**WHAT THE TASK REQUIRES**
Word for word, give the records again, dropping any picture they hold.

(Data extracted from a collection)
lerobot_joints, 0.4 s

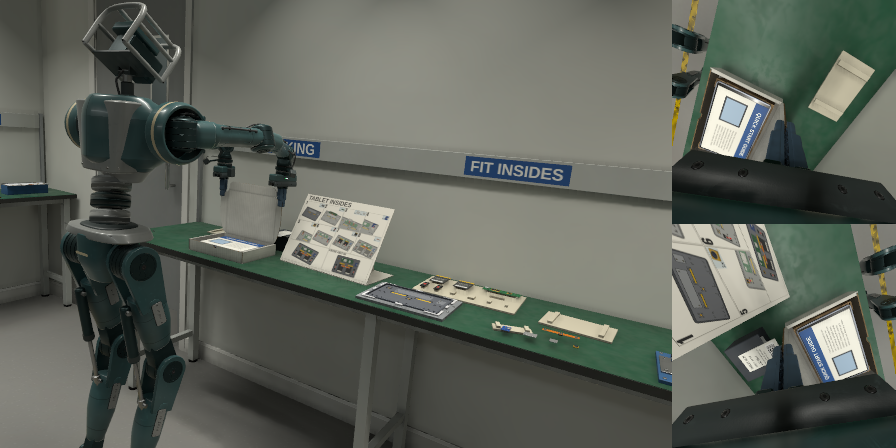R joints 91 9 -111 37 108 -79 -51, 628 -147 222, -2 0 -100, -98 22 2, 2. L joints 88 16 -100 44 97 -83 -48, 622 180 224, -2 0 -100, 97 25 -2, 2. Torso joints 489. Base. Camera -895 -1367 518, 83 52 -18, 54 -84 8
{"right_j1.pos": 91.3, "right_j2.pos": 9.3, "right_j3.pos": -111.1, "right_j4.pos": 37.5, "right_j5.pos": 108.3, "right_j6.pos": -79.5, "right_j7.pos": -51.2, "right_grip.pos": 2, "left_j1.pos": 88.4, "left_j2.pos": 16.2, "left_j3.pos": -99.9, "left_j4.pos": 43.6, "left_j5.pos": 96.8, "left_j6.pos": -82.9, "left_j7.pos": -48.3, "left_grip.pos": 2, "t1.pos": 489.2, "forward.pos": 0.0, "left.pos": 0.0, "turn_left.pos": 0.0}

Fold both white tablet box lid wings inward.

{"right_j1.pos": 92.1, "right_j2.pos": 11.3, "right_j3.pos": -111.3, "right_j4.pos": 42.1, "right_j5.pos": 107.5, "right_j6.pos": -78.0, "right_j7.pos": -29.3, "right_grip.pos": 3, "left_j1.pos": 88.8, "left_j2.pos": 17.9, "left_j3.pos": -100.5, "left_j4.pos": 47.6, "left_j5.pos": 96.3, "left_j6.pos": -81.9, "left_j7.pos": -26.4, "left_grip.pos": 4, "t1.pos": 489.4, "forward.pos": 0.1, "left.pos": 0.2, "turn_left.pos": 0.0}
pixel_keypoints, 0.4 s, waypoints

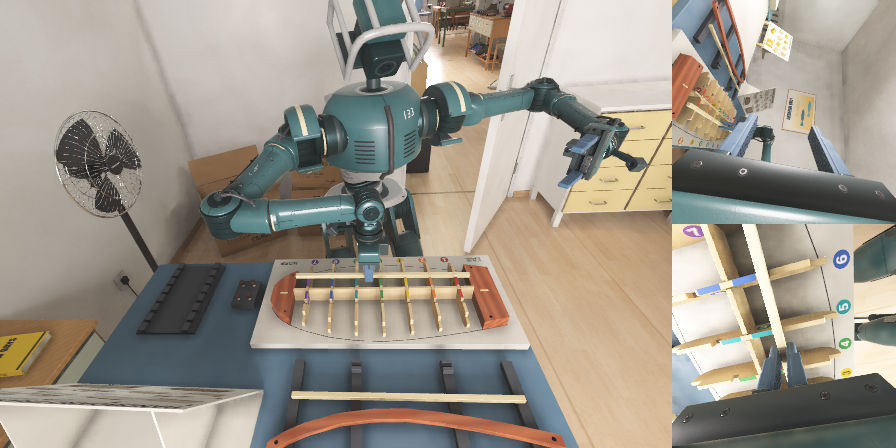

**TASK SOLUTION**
lerobot_joints, 0.4 s

R joints 91 9 -111 37 108 -79 -51, 628 -147 222, -2 0 -100, -98 22 2, 2. L joints 88 16 -100 44 97 -83 -48, 622 180 224, -2 0 -100, 97 25 -2, 2. Torso joints 489. Base. Camera -895 -1367 518, 83 52 -18, 54 -84 8
{"right_j1.pos": 91.3, "right_j2.pos": 9.3, "right_j3.pos": -111.1, "right_j4.pos": 37.5, "right_j5.pos": 108.3, "right_j6.pos": -79.5, "right_j7.pos": -51.2, "right_grip.pos": 2, "left_j1.pos": 88.4, "left_j2.pos": 16.2, "left_j3.pos": -99.9, "left_j4.pos": 43.6, "left_j5.pos": 96.8, "left_j6.pos": -82.9, "left_j7.pos": -48.3, "left_grip.pos": 2, "t1.pos": 489.2, "forward.pos": 0.0, "left.pos": 0.0, "turn_left.pos": 0.0}

Fold both white tablet box lid wings inward.

{"right_j1.pos": 92.1, "right_j2.pos": 11.3, "right_j3.pos": -111.3, "right_j4.pos": 42.1, "right_j5.pos": 107.5, "right_j6.pos": -78.0, "right_j7.pos": -29.3, "right_grip.pos": 3, "left_j1.pos": 88.8, "left_j2.pos": 17.9, "left_j3.pos": -100.5, "left_j4.pos": 47.6, "left_j5.pos": 96.3, "left_j6.pos": -81.9, "left_j7.pos": -26.4, "left_grip.pos": 4, "t1.pos": 489.4, "forward.pos": 0.1, "left.pos": 0.2, "turn_left.pos": 0.0}
pixel_keypoints, 0.4 s, waypoints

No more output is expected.